Syd Jackson
- Born: Sydney Keepa Jackson 18 December 1938
- Died: 3 September 2007 (aged 68)
- School: Nelson College
- University: University of Auckland
- Notable relative(s): Everard Jackson (father) Fred Jackson (grandfather) Moana Jackson (brother) June Jackson (sister-in-law) Willie Jackson (nephew)
- Occupation: Trade unionist

Rugby union career

Provincial / State sides
- Years: Team / Apps / (Points)
- 1959–60: Wellington

= Syd Jackson (Māori activist) =

New Zealand activist

Sydney Keepa Jackson (18 December 1938 - 3 September 2007) was a prominent Māori activist, trade unionist and leader.

==Biography==
Jackson, of Ngāti Kahungunu and Ngāti Porou descent, was born on 18 December 1938, and educated at Nelson College from 1952 to 1956. He first came to prominence at the University of Auckland, where he gained an MA. He was the chairman of the Māori Students Association, and then was a founder of Ngā Tamatoa. He was strongly involved in supporting Tino Rangatiratanga, the revival of the Māori language, and the Māori protest movement in general.

He was the son of the All Black Everard Jackson, and grandson of New Zealand national rugby league team representative Frederick Stanley Jackson. He played representative rugby union for Wellington in 1959 and 1960, and was a New Zealand Māori trialist. He was active from 1968 against apartheid, particularly New Zealand tours of South Africa.
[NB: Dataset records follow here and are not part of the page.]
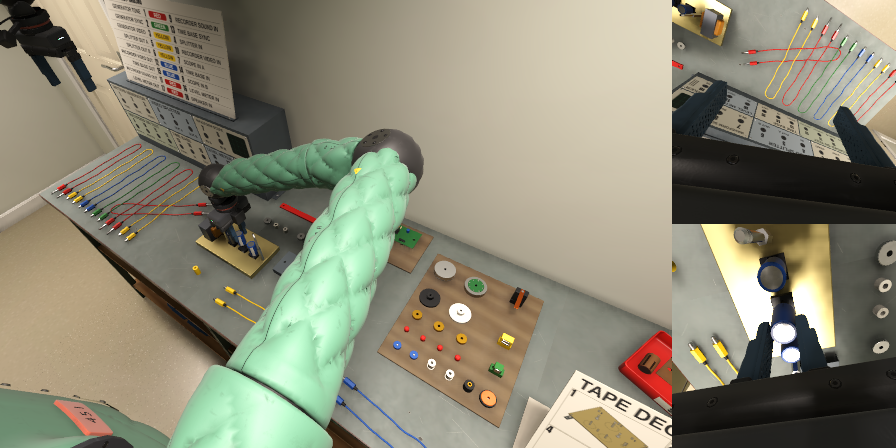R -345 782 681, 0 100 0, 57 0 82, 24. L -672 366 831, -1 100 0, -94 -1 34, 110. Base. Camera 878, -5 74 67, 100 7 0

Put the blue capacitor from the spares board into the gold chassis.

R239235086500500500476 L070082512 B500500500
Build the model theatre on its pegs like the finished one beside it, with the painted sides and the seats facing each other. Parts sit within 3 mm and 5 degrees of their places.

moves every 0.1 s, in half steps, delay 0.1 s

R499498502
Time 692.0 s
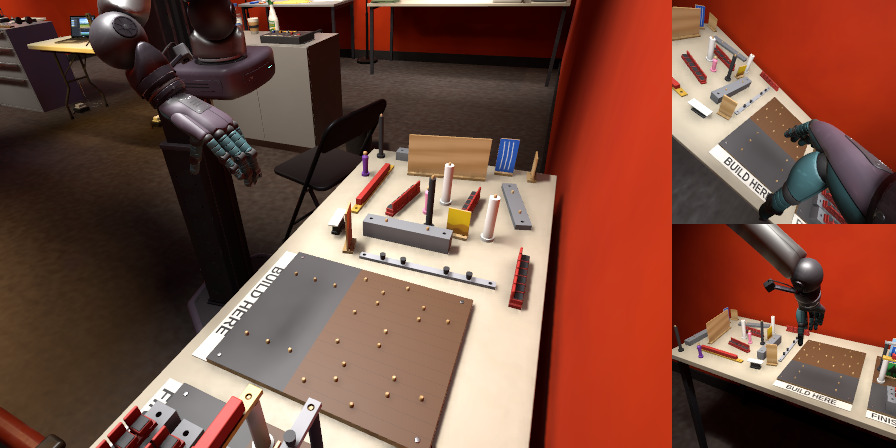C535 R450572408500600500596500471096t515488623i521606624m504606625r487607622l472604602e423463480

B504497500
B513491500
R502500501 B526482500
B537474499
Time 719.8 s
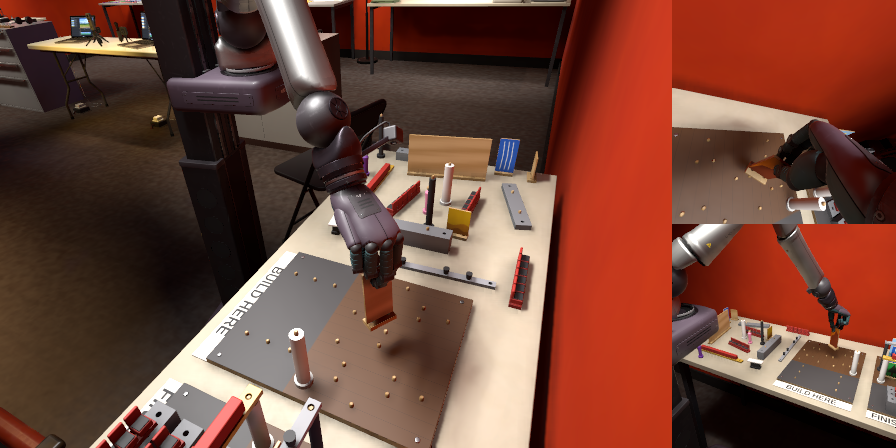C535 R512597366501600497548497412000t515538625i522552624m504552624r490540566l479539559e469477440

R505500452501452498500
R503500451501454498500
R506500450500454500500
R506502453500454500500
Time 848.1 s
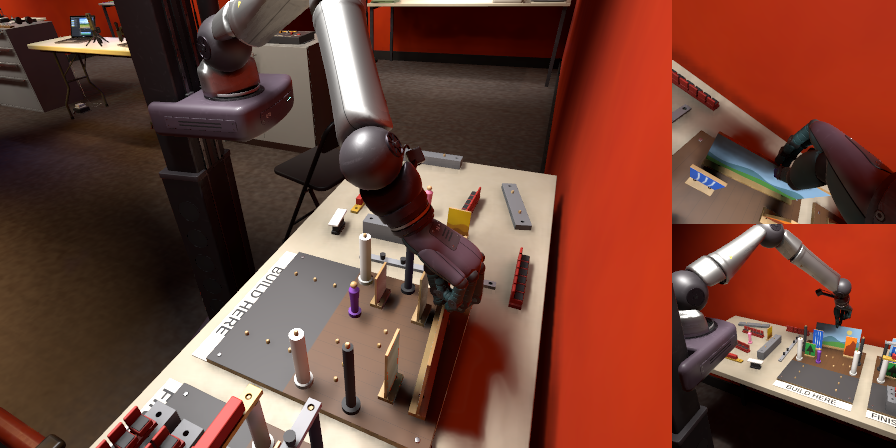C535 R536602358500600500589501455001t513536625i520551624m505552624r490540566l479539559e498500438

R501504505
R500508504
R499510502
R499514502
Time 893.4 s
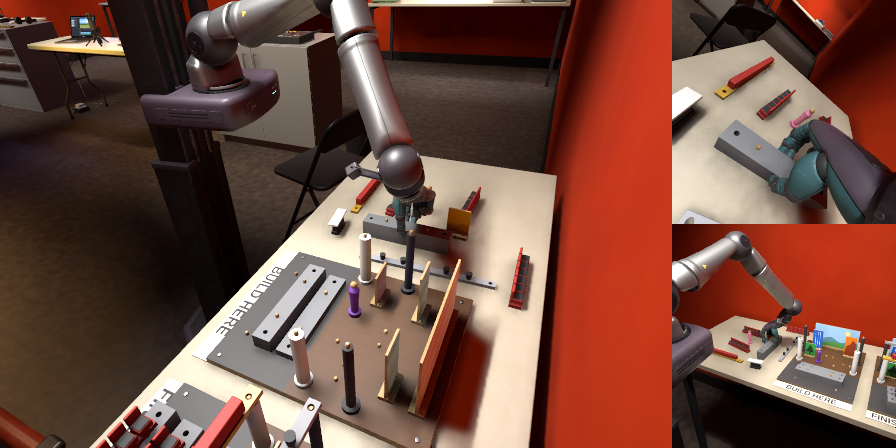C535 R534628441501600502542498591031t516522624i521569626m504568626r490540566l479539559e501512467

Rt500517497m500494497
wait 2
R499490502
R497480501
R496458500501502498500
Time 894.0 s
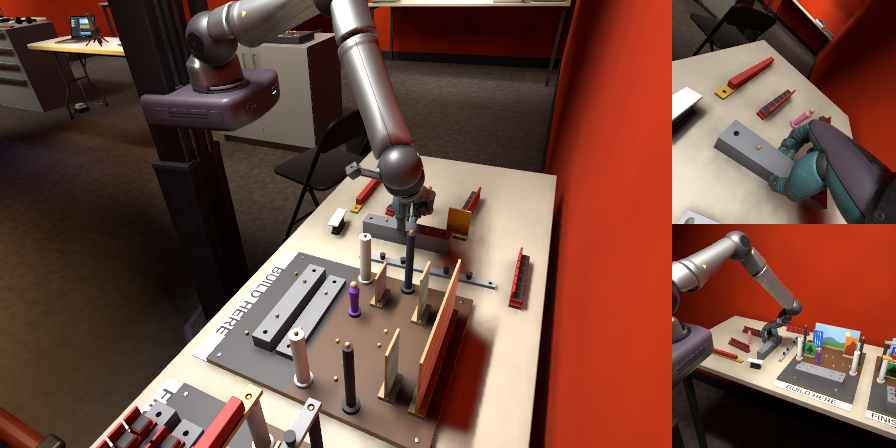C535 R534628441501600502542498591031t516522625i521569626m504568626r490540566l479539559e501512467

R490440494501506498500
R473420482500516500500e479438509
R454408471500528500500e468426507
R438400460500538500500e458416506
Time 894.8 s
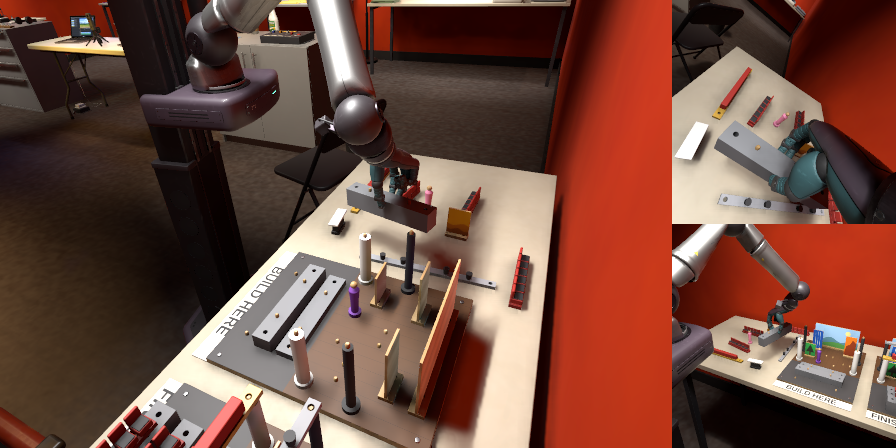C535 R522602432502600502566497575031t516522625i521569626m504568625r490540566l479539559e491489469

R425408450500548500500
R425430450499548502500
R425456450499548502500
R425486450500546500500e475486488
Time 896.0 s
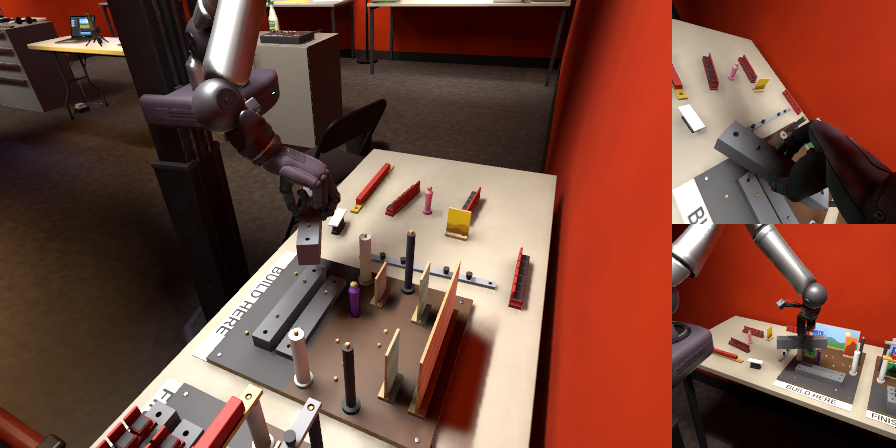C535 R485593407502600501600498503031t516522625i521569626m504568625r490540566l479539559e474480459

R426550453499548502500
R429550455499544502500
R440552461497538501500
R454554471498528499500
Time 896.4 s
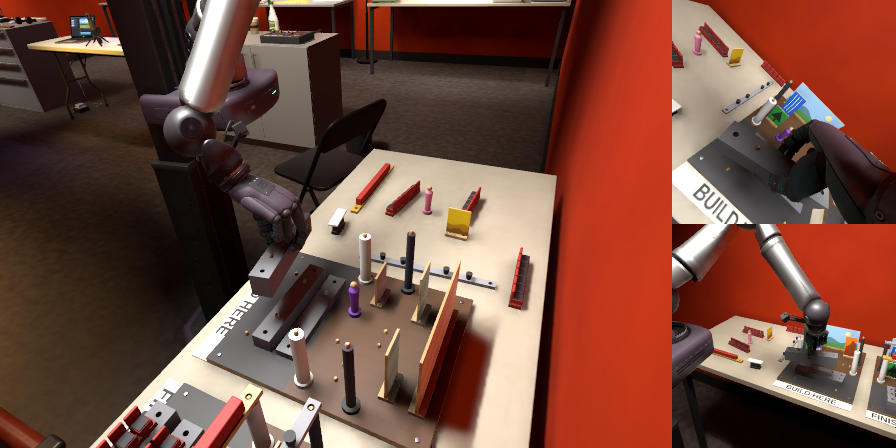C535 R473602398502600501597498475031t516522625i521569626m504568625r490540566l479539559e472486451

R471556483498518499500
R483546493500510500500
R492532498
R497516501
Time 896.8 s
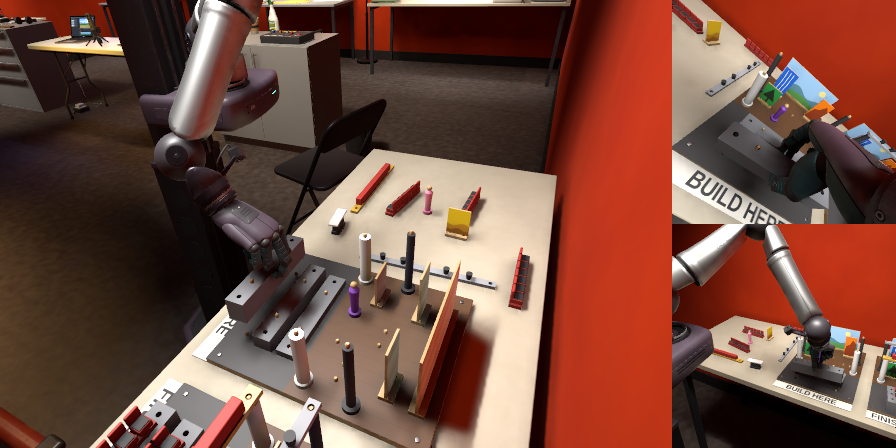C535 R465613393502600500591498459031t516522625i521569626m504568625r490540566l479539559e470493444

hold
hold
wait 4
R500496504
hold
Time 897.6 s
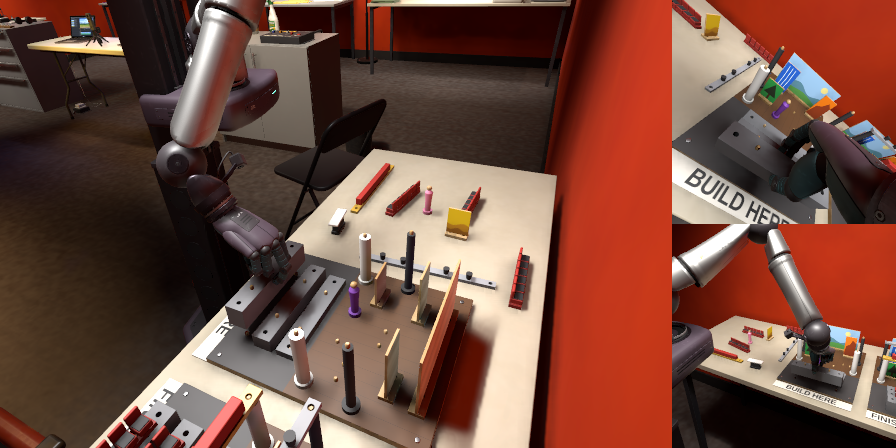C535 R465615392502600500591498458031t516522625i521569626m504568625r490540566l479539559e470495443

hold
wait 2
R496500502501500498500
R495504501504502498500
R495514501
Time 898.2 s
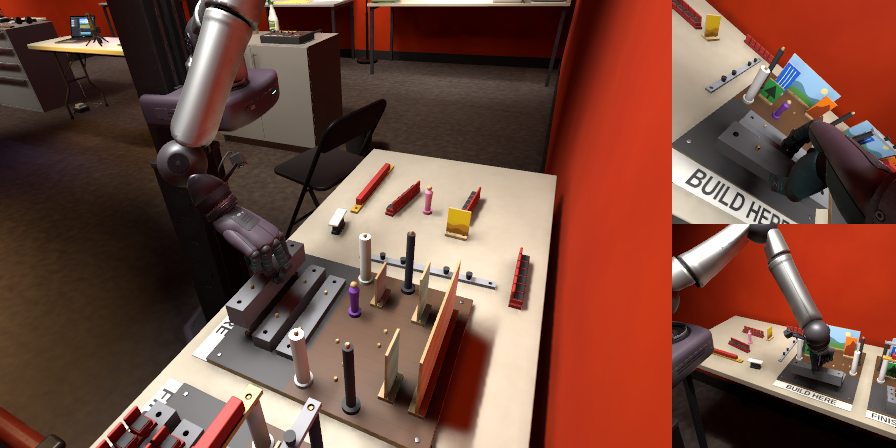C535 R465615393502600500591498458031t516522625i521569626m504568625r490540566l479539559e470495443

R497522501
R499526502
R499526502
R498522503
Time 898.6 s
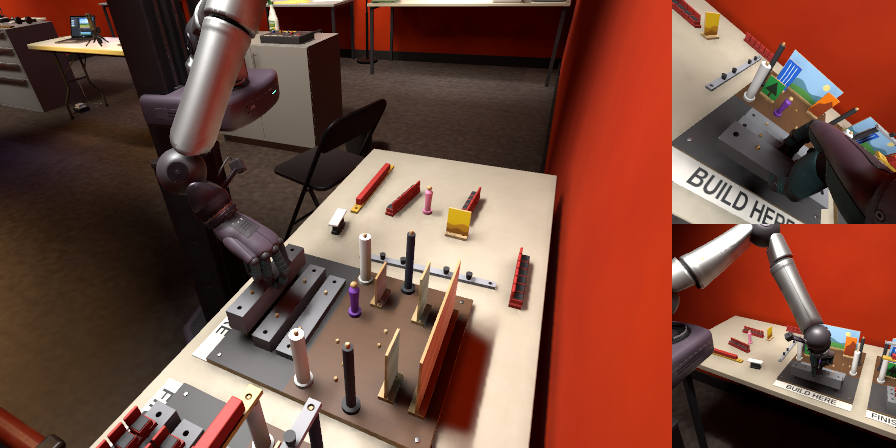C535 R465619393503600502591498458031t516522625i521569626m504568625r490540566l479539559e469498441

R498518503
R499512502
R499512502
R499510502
In the 1970s Jackson was one of the founding members of Ngā Tamatoa, a Maori activist group. During this period he and Ngā Tamatoa were influenced by the works of the American Black Panther Party members such as Eldridge Cleaver and Stokely Carmichael. He stood unsuccessfully for the Auckland City Council on the Labour Party ticket at the 1977 local election. Polling poorly, he finished fourth to last.

Jackson was deeply involved in the trade union movement in the 1980s, as a field officer and then as secretary of the Clerical Workers Union for 17 years.

He was also the chairperson of Te Kupenga o Hoturoa – the first Māori sponsored primary healthcare organisation; a Director of Te Roopu Huihuinga Hauora, a Māori healthcare organisation, and built up Turuki Healthcare as its CEO.

Jackson was first married to the late Hana Te Hemara, and was survived by his second wife Deirdre Nehua and his eight children. He was the brother of Moana Jackson.